LAWS(MAD)-1972-3-1

T S SRINIVASAN Vs. COMMISSIONER OF EXPENDITURE TAX

Decided On March 15, 1972
T.S. SRINIVASAN Appellant
V/S
COMMISSIONER OF EXPENDITURE-TAX Respondents

JUDGEMENT

(1.) THE assessee in this case was the karta of a Hindu undivided family consisting of himself, his wife, and his four minor children. During the assessment years 1959-60 and 1960-61, the assessee, in his capacity as karta of the said family, spent Rs. 9,529 and Rs. 21,643, respectively, for the benefit of his wife and minor children. THE Hindu undivided family became disrupted on December 21, 1959, and in the family partition certain properties were allotted to the wife and minor children of the assessee. After the said partition, in the assessment year 1961-62, a sum of Rs. 13,923 was spent by the wife and children from out of the properties allotted to them.

(2.) THE assessee filed separate returns for the assessment years 1959-60 and 1960-61, one in each year in his individual capacity and another in his capacity as the karta of the Hindu undivided family. In his individual returns he did not include the expenditure incurred by him as karta of the family for the benefit of his wife and minor children.

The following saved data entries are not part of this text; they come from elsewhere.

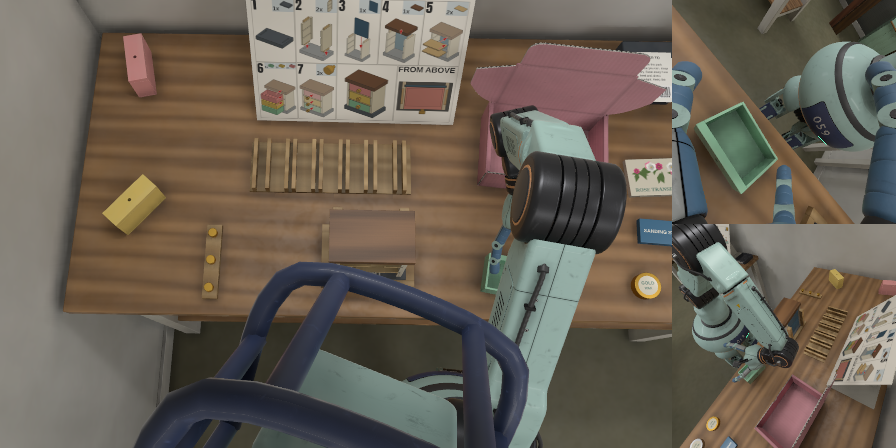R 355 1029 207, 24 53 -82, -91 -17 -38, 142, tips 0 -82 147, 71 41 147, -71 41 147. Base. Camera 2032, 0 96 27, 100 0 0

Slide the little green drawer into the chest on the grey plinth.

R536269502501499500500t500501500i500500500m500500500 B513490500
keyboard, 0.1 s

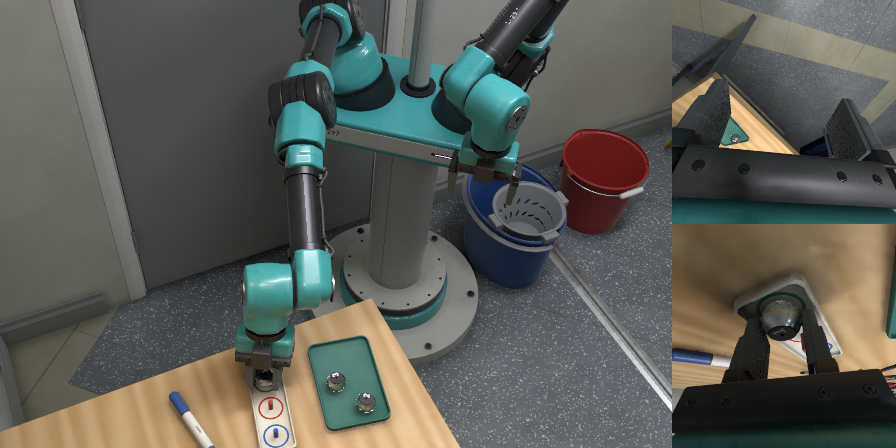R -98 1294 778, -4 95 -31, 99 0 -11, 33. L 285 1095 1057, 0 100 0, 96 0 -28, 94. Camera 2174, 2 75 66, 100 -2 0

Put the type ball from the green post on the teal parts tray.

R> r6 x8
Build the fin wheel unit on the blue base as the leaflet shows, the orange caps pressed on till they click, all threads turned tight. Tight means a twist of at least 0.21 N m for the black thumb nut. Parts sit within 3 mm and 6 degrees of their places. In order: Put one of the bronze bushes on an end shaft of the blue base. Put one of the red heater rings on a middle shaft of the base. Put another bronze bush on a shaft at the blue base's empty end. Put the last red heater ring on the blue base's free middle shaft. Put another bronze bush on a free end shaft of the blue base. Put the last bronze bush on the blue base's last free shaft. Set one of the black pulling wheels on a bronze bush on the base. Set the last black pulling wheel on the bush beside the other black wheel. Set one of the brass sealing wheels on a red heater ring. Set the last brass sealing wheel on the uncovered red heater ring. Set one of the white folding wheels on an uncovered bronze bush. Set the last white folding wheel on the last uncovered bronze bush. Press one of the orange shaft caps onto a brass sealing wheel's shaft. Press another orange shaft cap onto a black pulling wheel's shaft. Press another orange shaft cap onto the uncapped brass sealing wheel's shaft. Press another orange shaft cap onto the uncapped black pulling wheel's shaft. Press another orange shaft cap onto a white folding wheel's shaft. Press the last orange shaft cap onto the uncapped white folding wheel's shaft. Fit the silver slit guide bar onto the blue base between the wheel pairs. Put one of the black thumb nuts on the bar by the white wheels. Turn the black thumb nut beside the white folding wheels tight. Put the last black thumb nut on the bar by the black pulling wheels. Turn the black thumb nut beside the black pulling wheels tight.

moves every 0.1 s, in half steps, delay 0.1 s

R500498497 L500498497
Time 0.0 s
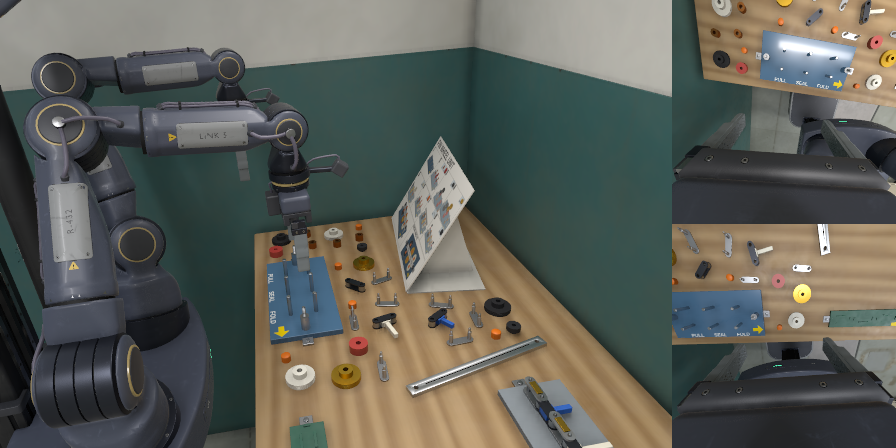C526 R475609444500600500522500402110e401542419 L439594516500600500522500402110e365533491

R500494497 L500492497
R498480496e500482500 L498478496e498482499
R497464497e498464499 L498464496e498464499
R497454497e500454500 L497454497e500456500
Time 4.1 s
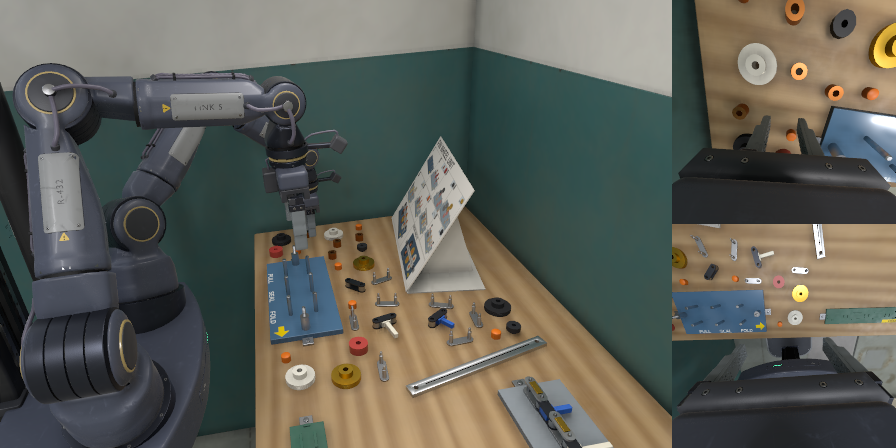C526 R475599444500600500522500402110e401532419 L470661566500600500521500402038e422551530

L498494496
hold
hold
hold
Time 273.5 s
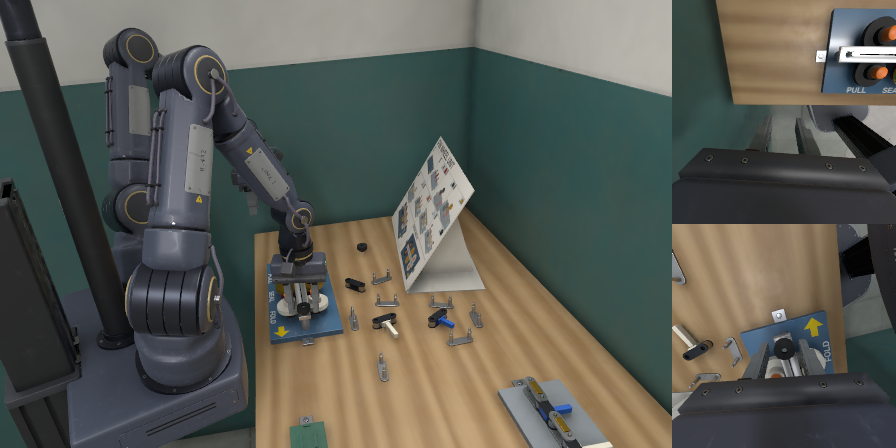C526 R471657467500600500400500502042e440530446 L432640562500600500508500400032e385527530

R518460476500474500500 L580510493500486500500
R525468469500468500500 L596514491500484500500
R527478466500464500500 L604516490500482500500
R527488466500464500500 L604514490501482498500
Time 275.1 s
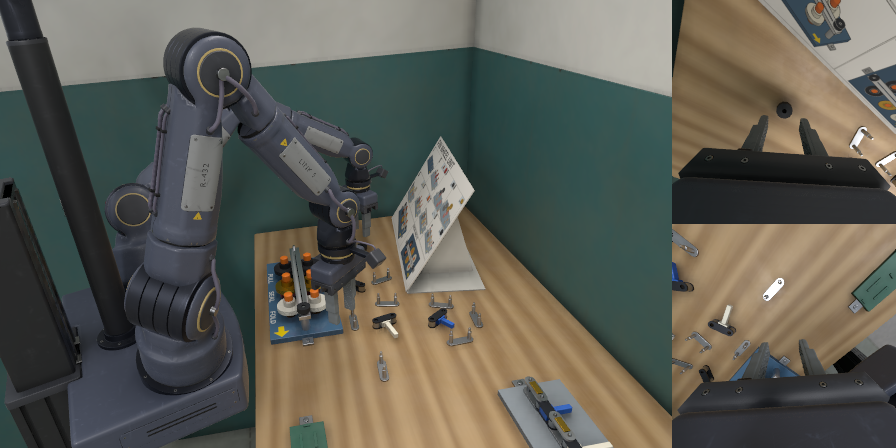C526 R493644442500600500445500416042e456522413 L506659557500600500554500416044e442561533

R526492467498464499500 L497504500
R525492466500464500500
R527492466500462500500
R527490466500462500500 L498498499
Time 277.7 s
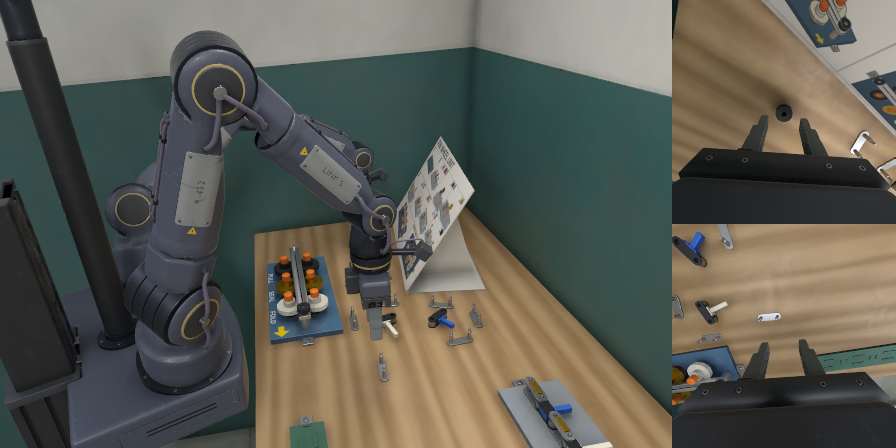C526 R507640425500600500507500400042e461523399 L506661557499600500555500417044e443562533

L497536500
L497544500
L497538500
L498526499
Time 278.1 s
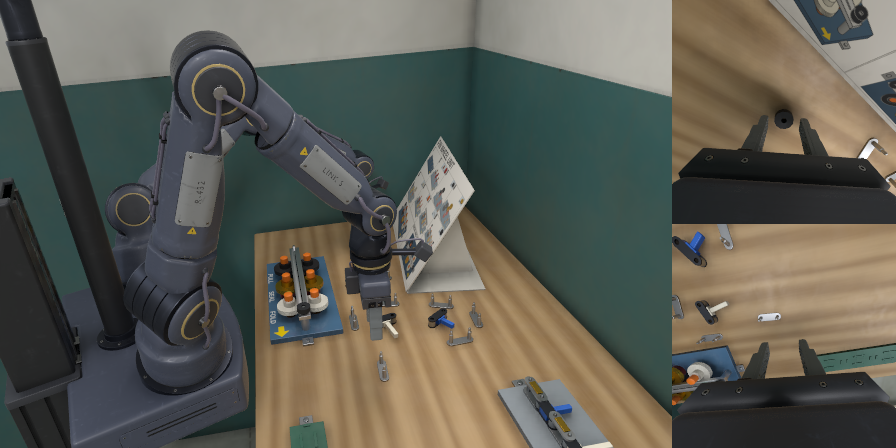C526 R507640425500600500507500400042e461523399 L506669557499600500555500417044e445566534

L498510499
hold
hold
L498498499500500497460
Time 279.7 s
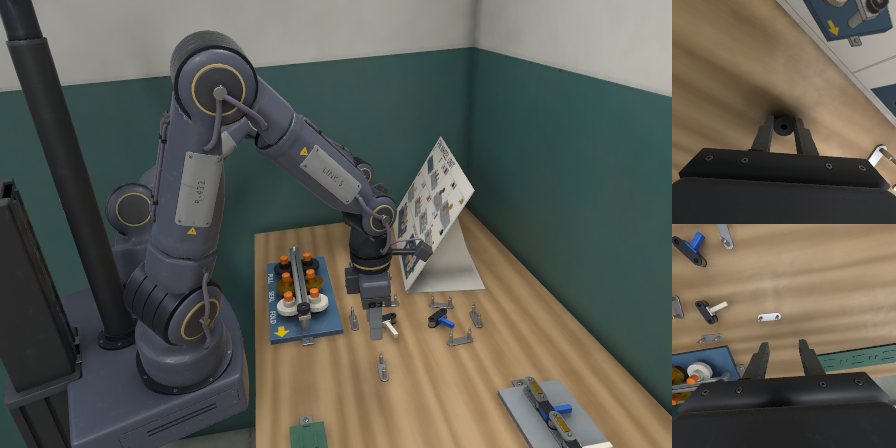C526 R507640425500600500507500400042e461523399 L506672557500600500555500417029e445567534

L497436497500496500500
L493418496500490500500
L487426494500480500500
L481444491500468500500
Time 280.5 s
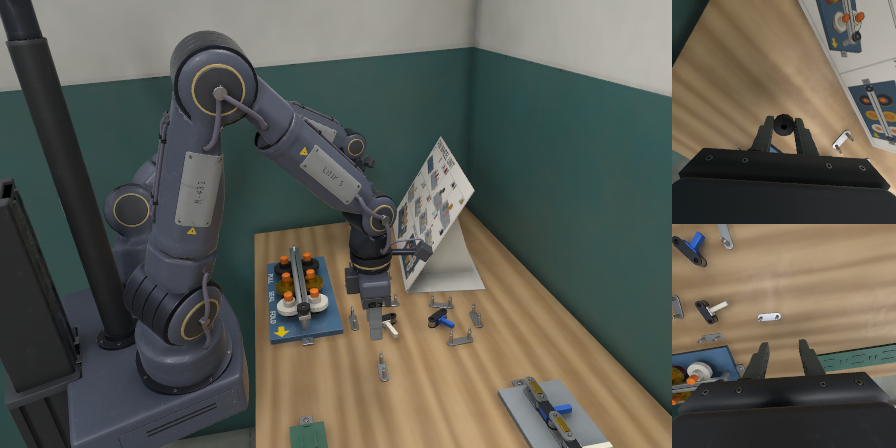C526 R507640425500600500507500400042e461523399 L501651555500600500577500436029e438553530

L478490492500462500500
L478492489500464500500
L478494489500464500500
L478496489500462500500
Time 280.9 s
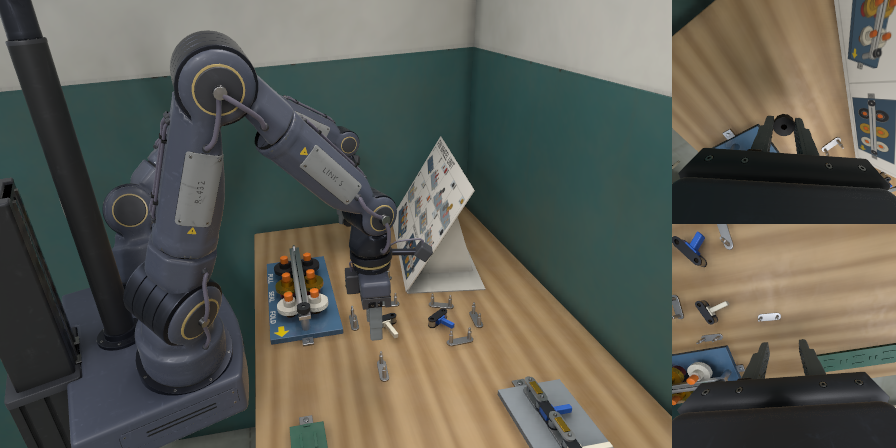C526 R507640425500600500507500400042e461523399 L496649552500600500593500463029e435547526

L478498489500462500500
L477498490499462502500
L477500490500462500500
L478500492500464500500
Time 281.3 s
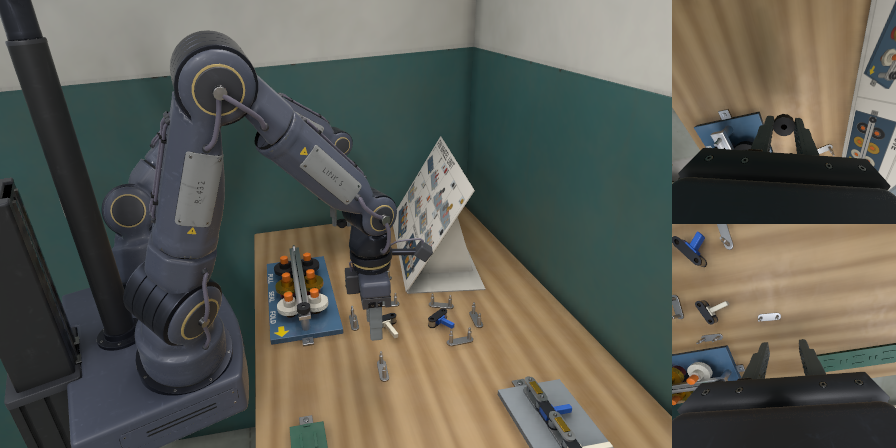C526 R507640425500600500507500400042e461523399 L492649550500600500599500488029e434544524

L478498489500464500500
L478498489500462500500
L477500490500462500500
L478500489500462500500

THE said expenditure had, however, been included in the returns filed by him as karta of the Hindu undivided family. THE original individual assessments for 1959-60 and 1960-61 were completed on December 31, 1959, and December 31, 1960, on a taxable expenditure of Rs. 3,749 and Rs. 1,724, respectively. THE expenditure incurred by the assessee as karta for his wife and children was not included in his individual assessments, but the said expenditure had, however, been included in the assessments of the Hindu undivided family which was, however, declared not liable to expenditure-tax for those years.

(3.) WITH regard to the inclusion of the expenditure incurred by the Hindu undivided family on the assessee's wife and minor children in his individual assessment, the assessee had contended that the Hindu undivided family had an obligation to maintain his wife and children, that it was in discharge of that obligation that the Hindu undivided family had incurred the expenditure in question, that he himself was not under an obligation to maintain his wife and children so long as the Hindu undivided family was in existence and that, therefore, the expenditure in question should not be included in his individual assessments. The Tribunal rejected this contention also holding that even if the Hindu undivided family had an obligation to maintain the wife and minor children of the assessee, still, he, as an individual, was not absolved from his own personal obligation to maintain his wife and children and that, therefore, it should be taken that the expenditure incurred by the Hindu undivided family on the assessee's wife and children was in respect of an obligation of the assessee himself.